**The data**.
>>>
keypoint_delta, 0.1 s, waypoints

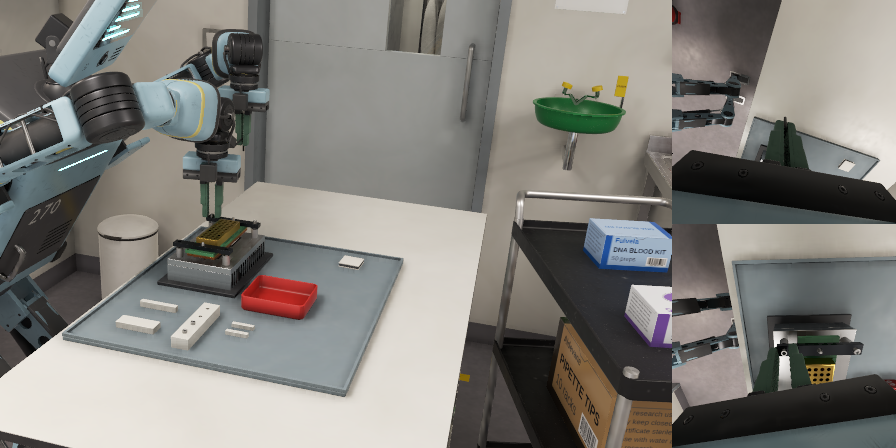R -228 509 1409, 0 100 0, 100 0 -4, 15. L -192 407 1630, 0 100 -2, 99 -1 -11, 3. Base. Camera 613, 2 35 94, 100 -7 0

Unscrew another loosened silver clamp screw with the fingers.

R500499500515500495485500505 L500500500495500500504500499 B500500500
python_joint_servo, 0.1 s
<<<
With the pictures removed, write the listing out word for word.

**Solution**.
keypoint_delta, 0.1 s, waypoints

R -228 509 1409, 0 100 0, 100 0 -4, 15. L -192 407 1630, 0 100 -2, 99 -1 -11, 3. Base. Camera 613, 2 35 94, 100 -7 0

Unscrew another loosened silver clamp screw with the fingers.

R500499500515500495485500505 L500500500495500500504500499 B500500500
python_joint_servo, 0.1 s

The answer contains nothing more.